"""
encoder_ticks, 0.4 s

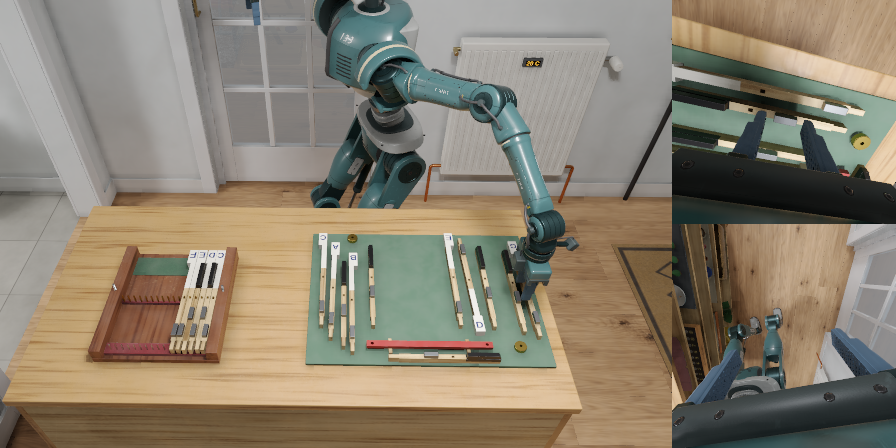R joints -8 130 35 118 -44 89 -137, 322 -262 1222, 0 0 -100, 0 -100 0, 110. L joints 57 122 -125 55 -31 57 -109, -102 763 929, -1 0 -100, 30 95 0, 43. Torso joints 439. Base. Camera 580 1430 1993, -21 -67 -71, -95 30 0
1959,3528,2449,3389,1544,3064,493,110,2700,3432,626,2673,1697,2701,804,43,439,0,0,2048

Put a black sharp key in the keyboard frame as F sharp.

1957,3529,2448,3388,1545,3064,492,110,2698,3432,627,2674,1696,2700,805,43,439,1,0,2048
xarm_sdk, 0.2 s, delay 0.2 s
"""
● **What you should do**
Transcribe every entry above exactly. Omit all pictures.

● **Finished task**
encoder_ticks, 0.4 s

R joints -8 130 35 118 -44 89 -137, 322 -262 1222, 0 0 -100, 0 -100 0, 110. L joints 57 122 -125 55 -31 57 -109, -102 763 929, -1 0 -100, 30 95 0, 43. Torso joints 439. Base. Camera 580 1430 1993, -21 -67 -71, -95 30 0
1959,3528,2449,3389,1544,3064,493,110,2700,3432,626,2673,1697,2701,804,43,439,0,0,2048

Put a black sharp key in the keyboard frame as F sharp.

1957,3529,2448,3388,1545,3064,492,110,2698,3432,627,2674,1696,2700,805,43,439,1,0,2048
xarm_sdk, 0.2 s, delay 0.2 s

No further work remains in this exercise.